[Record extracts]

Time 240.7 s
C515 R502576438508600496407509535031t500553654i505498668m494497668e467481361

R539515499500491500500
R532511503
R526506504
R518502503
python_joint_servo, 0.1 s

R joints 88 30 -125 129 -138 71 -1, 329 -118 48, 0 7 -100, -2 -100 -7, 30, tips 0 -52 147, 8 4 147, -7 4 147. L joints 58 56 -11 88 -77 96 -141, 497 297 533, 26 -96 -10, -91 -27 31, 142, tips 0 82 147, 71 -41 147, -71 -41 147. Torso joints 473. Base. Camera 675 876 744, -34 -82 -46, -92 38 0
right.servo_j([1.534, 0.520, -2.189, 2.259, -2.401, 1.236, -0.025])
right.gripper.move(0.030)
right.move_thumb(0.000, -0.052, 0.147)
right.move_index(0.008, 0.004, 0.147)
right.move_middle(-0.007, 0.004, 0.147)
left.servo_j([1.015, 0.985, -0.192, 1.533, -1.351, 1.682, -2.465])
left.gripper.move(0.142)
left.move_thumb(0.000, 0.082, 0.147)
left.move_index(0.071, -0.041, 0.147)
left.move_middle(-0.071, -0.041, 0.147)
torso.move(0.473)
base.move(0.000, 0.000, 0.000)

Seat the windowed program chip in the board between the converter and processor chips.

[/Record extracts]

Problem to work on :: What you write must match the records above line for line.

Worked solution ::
Time 240.7 s
C515 R502576438508600496407509535031t500553654i505498668m494497668e467481361

R539515499500491500500
R532511503
R526506504
R518502503
python_joint_servo, 0.1 s

R joints 88 30 -125 129 -138 71 -1, 329 -118 48, 0 7 -100, -2 -100 -7, 30, tips 0 -52 147, 8 4 147, -7 4 147. L joints 58 56 -11 88 -77 96 -141, 497 297 533, 26 -96 -10, -91 -27 31, 142, tips 0 82 147, 71 -41 147, -71 -41 147. Torso joints 473. Base. Camera 675 876 744, -34 -82 -46, -92 38 0
right.servo_j([1.534, 0.520, -2.189, 2.259, -2.401, 1.236, -0.025])
right.gripper.move(0.030)
right.move_thumb(0.000, -0.052, 0.147)
right.move_index(0.008, 0.004, 0.147)
right.move_middle(-0.007, 0.004, 0.147)
left.servo_j([1.015, 0.985, -0.192, 1.533, -1.351, 1.682, -2.465])
left.gripper.move(0.142)
left.move_thumb(0.000, 0.082, 0.147)
left.move_index(0.071, -0.041, 0.147)
left.move_middle(-0.071, -0.041, 0.147)
torso.move(0.473)
base.move(0.000, 0.000, 0.000)

Seat the windowed program chip in the board between the converter and processor chips.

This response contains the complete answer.